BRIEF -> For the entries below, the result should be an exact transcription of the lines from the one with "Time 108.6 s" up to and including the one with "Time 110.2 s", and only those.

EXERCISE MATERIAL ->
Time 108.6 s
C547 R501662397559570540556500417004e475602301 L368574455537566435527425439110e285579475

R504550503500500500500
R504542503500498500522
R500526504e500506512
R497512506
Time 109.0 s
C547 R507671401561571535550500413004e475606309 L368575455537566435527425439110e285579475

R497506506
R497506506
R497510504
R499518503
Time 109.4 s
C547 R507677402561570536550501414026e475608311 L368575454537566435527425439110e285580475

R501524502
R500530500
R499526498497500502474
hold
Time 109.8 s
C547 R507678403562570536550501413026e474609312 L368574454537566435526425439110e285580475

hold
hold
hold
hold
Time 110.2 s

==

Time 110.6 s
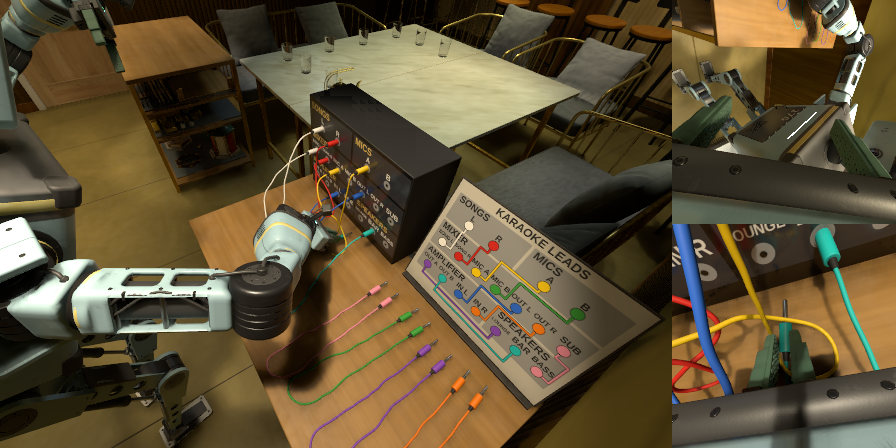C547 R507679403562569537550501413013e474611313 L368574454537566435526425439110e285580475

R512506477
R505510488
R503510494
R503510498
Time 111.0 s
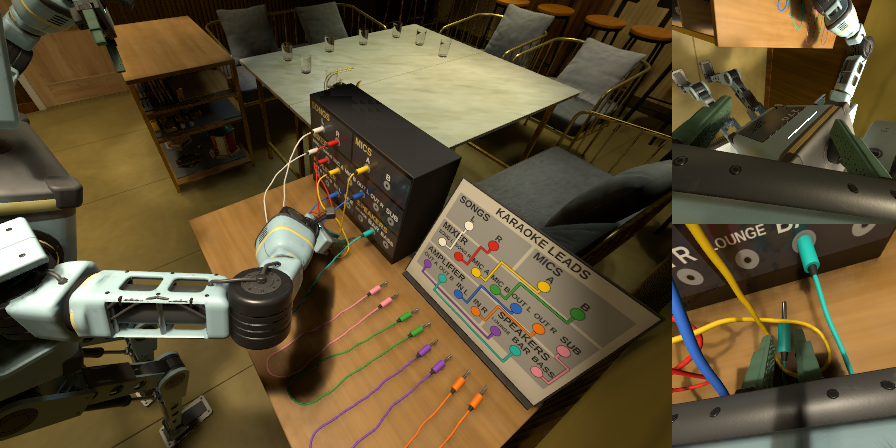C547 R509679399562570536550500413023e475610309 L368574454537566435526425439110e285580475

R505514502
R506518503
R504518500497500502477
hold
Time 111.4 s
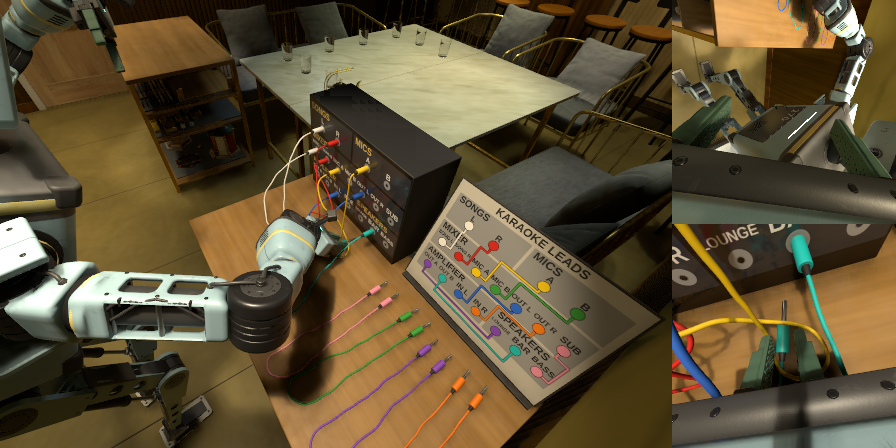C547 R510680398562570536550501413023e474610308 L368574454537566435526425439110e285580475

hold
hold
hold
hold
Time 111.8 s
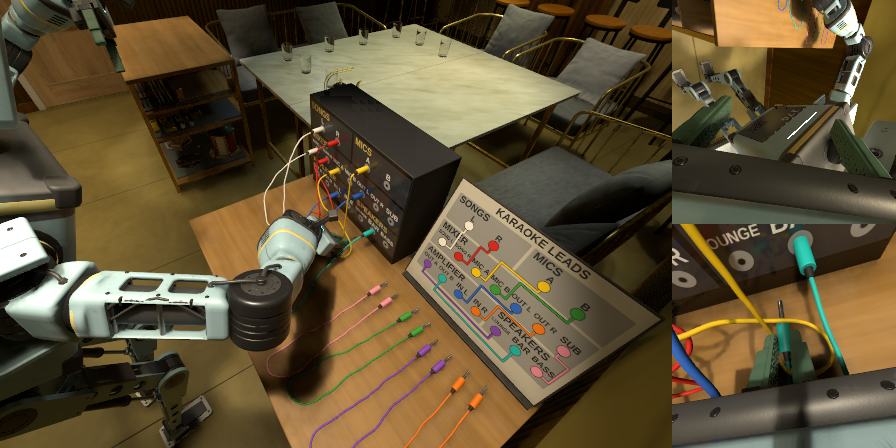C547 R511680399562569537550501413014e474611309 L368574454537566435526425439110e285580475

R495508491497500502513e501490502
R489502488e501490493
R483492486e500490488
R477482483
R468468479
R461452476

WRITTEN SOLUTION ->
Time 108.6 s
C547 R501662397559570540556500417004e475602301 L368574455537566435527425439110e285579475

R504550503500500500500
R504542503500498500522
R500526504e500506512
R497512506
Time 109.0 s
C547 R507671401561571535550500413004e475606309 L368575455537566435527425439110e285579475

R497506506
R497506506
R497510504
R499518503
Time 109.4 s
C547 R507677402561570536550501414026e475608311 L368575454537566435527425439110e285580475

R501524502
R500530500
R499526498497500502474
hold
Time 109.8 s
C547 R507678403562570536550501413026e474609312 L368574454537566435526425439110e285580475

hold
hold
hold
hold
Time 110.2 s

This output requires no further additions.